“想工作。”
“我这么大个人在你面前,你都还能想工作?”霍放不悦,“我不吸引你了?”
童喻真不知道他这醋意是怎么来的。
他趴在她身上,低头看她,手肘撑在她身边,手指轻轻划过她的下巴,“老实说,工作和我,谁更重要?”
童喻很无语。
“二少,能再幼稚点吗?”
“你说。”
“工作。”
“……”
霍放轻捏着她的下巴,“你非得气死我才行?”
童喻眼睛亮亮的,“这都能气死二少的话,那二少太脆皮了。”
“……”霍放不依不饶,“才跟我翻云覆雨,转身就不认人。你真的是可以。

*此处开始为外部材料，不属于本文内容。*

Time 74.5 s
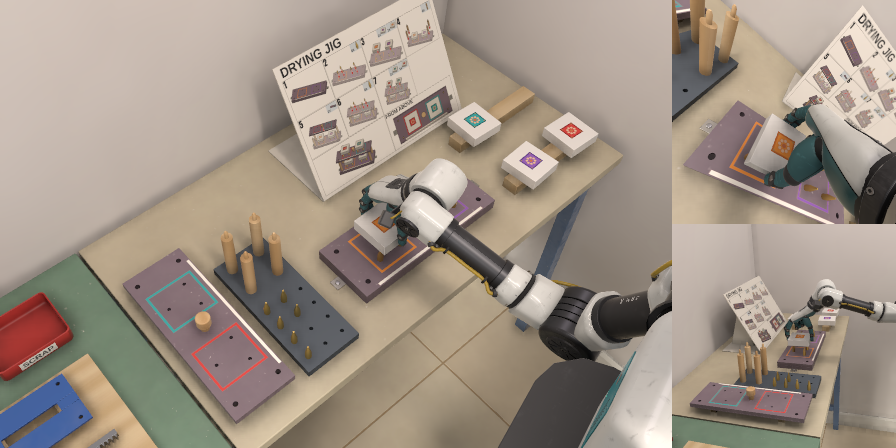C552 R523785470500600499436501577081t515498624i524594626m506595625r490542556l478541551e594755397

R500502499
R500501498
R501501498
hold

”
童喻的手往下,摸到那个纹身,指腹在上面打着转,手下的肌肤紧了又紧。
她听到了霍放喉咙里发出的一声低吟。
“真要不认人,你现在还能在这里?”
童喻今天飞行顺利,训练顺利,一切都还不错,她心情是好的。
心情好,她愿意哄着霍放。
霍放经不起童喻一点点撩拨。
他这会儿像只断了线的风筝,砸落在童喻的身上。
飞筝再被攥紧了线,拉扯起来,在风里摇摇晃晃,扶摇直上。
它飞得很稳,很高。
那根线,一松一紧,拉扯得刚好。
许久,线断了。
风筝飞了。
直到,没风的时候,落下来。
。
霍放在童喻睡着后,起身去了阳台抽了一支烟。
看着S市的夜景,他身体里的那股躁动已经安抚下来。
手机屏幕亮了。
霍放拿起来,是赵亦可发的信息。
上面只有两个字:救我。
霍放瞳孔紧缩,他立刻回过去电话。
无人接听。
再打,已关机。
霍放立刻又给秦柯打电话,秦柯那头很嘈杂。
“什么事?”
“去找一下亦可。马上!”
挂了电话后,他又给傅承言打电话。
“亦可可能出事了,我不在雾城,你去看一下。”霍放打着电话走进了卧室,他看着熟睡的女人,声音不由得放低,“我马上坐最晚一班飞机回来。”